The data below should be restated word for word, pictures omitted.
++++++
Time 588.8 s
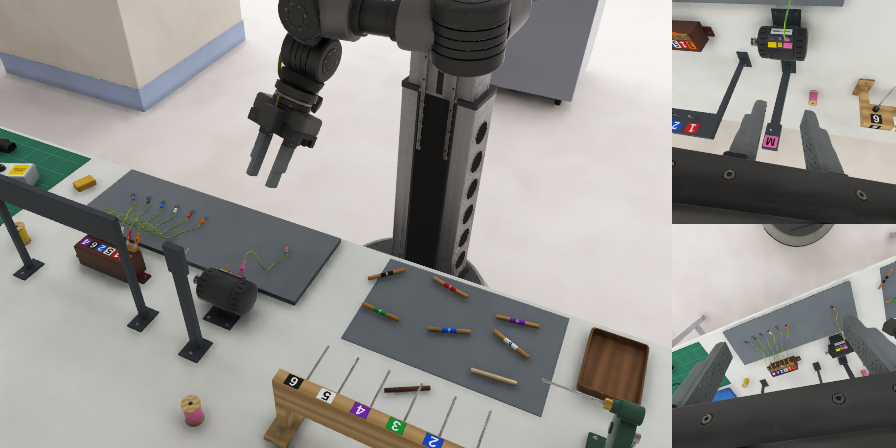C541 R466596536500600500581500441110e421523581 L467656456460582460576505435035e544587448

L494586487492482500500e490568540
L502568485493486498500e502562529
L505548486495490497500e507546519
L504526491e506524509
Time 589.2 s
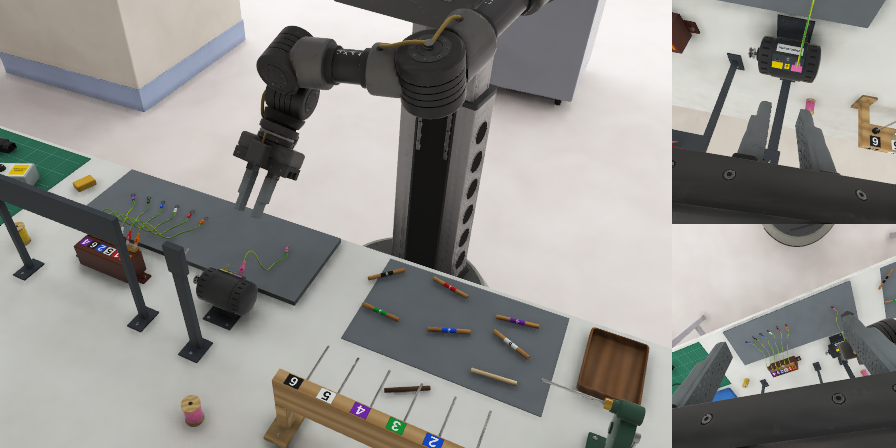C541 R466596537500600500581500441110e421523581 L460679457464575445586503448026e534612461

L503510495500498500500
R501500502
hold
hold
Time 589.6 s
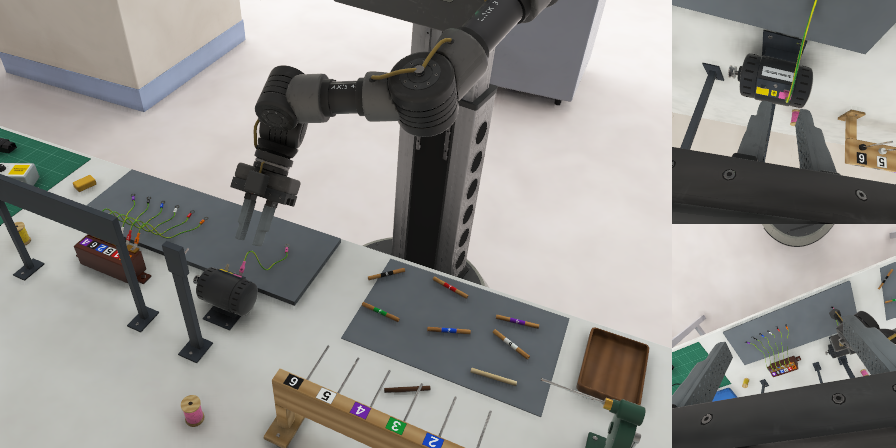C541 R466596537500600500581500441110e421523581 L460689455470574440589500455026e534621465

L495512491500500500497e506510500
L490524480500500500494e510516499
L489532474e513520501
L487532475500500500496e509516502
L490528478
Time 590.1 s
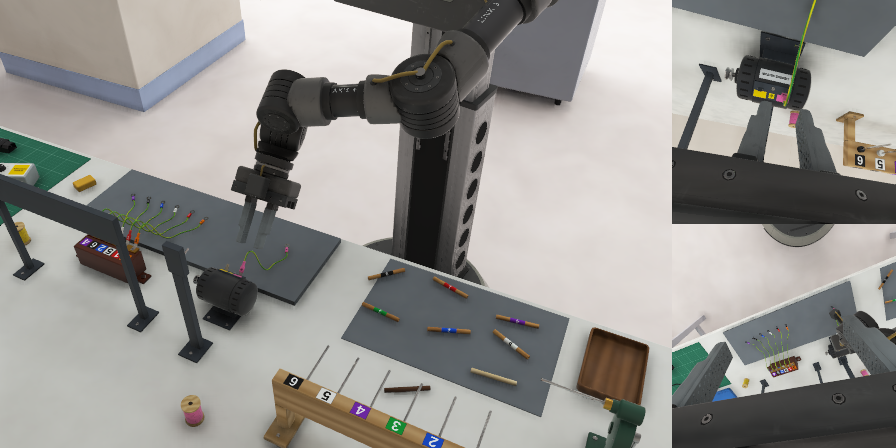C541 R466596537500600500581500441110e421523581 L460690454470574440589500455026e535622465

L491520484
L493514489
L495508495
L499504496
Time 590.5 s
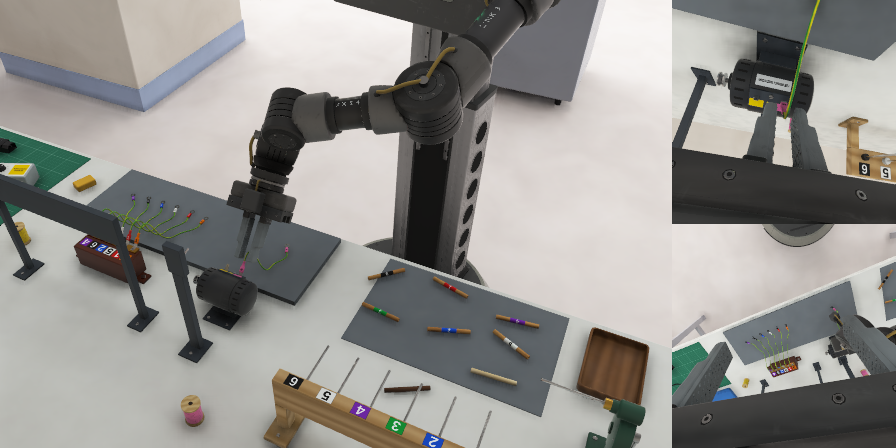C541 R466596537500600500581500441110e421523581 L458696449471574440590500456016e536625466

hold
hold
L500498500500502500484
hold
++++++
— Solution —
Time 588.8 s
C541 R466596536500600500581500441110e421523581 L467656456460582460576505435035e544587448

L494586487492482500500e490568540
L502568485493486498500e502562529
L505548486495490497500e507546519
L504526491e506524509
Time 589.2 s
C541 R466596537500600500581500441110e421523581 L460679457464575445586503448026e534612461

L503510495500498500500
R501500502
hold
hold
Time 589.6 s
C541 R466596537500600500581500441110e421523581 L460689455470574440589500455026e534621465

L495512491500500500497e506510500
L490524480500500500494e510516499
L489532474e513520501
L487532475500500500496e509516502
L490528478
Time 590.1 s
C541 R466596537500600500581500441110e421523581 L460690454470574440589500455026e535622465

L491520484
L493514489
L495508495
L499504496
Time 590.5 s
C541 R466596537500600500581500441110e421523581 L458696449471574440590500456016e536625466

hold
hold
L500498500500502500484
hold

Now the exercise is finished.